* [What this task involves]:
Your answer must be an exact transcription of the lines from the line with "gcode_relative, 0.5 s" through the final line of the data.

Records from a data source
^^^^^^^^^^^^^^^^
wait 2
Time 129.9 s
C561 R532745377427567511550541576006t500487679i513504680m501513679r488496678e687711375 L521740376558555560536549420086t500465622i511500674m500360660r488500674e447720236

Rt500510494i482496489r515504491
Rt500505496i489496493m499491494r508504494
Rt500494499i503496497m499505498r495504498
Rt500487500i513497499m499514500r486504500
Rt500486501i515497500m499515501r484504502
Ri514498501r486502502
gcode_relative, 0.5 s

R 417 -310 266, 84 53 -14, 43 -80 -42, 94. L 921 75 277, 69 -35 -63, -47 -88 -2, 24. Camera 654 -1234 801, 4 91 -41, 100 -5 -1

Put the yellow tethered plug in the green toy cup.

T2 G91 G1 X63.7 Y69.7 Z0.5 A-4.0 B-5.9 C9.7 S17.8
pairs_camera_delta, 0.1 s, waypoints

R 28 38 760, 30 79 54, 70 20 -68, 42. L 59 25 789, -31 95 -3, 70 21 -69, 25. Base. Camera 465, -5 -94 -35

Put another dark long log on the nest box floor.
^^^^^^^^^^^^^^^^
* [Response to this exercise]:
gcode_relative, 0.5 s

R 417 -310 266, 84 53 -14, 43 -80 -42, 94. L 921 75 277, 69 -35 -63, -47 -88 -2, 24. Camera 654 -1234 801, 4 91 -41, 100 -5 -1

Put the yellow tethered plug in the green toy cup.

T2 G91 G1 X63.7 Y69.7 Z0.5 A-4.0 B-5.9 C9.7 S17.8
pairs_camera_delta, 0.1 s, waypoints

R 28 38 760, 30 79 54, 70 20 -68, 42. L 59 25 789, -31 95 -3, 70 21 -69, 25. Base. Camera 465, -5 -94 -35

Put another dark long log on the nest box floor.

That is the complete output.